Fields was long since estranged from wife and child, but they would resurface from time to time throughout his life, and in fact, he did have a reapproachment with son Claude toward the end. Otherwise, there was a series of mistresses in and out of Field’s life, most notable of these being the strikingly beautiful Carlotta Monti, who lived long enough to profit from the latter day revival with a memoir about their years together. She's (above) playing Field’s secretary, a real life role as well, in The Man On The Flying Trapeze (1935). I’d heard for years how Fields wrote stories on backs of envelopes and bamboozled fortunes out of Universal for their screen adaptation. Alas, that appears to be yet more studio banana oil Don Lockwood talked about, for in fact, Fields poured tremendous effort into preparation of four comedies he did for Universal. These would become the comedian's primary legacy thanks to successful theatrical re-issues mounted during the late sixties and seventies. Fields was fairly trapped by the flamboyant image he and press agents fostered over the years, so he was less a human being than some Dickens character brought to life (as most convincingly, in David Copperfield). That attempt to cast him as The Wizard Of Oz came very close to reality, but delays and prior commitment to do You Can’t Cheat An Honest Man put paid to that tantalizing possibility. Would his presence in Oz have been too overpowering? He’d surely have embellished the role, and we’d naturally want more of him. Fields might well have played off other characters more effectively than Frank Morgan --- but would The Wizard Of Oz have suffered for all of us just waiting for our man to show up?









This merry group you see with Bill includes a well-lubricated John Barrymore, John Carradine, and John Decker, among others. It was this sort of company that laid Fields low during final years when he couldn’t get insured to do another feature. Audience apathy was another factor. James Curtis writes that The Bank Dick and Never Give A Sucker An Even Break were both D.O.A. at the B.O., so Universal wanted no further part of him. From here on in, screen work would be limited to specialty appearances and "guest" cameos (here playing pool in one of them, Follow The Boys).
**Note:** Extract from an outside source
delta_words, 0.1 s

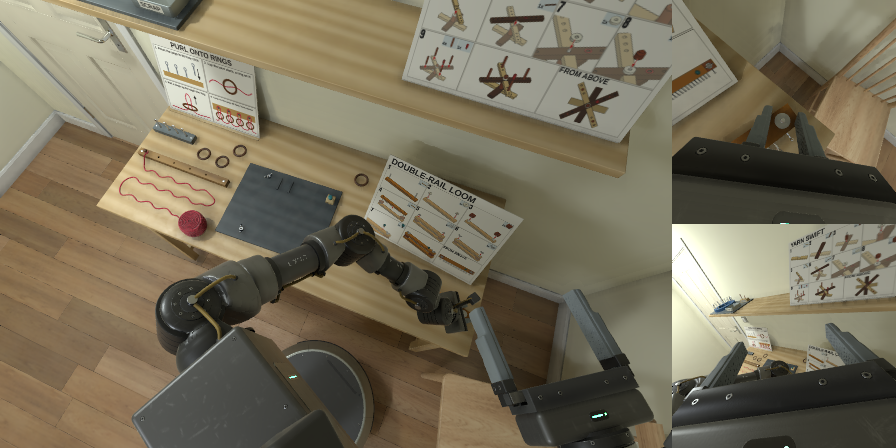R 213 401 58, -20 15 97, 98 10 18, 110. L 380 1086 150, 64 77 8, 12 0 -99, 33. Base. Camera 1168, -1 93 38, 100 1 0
The costume test is from Tales Of Manhattan, but Field's contribution to that omnibus feature was cut prior to release, despite preview audiences who said it was the best thing about an otherwise unremarkable show. Now it’s back at last, in a DVD compilation of Fox outtakes, and Field’s footage is alone worth the price. One of his secretaries from those idle years (could it be the one seated outdoors with him here?) recalled Bill only once using his stage voice, and that when they encountered some fans while out on a drive. I wonder what W.C. Fields did sound like when he wasn’t being W.C. Fields… Anyway, toward the end he speculated as to how things might have turned out had he left the whisky alone. A longer life perhaps, but he surely wouldn’t have been the Fields we know and revere.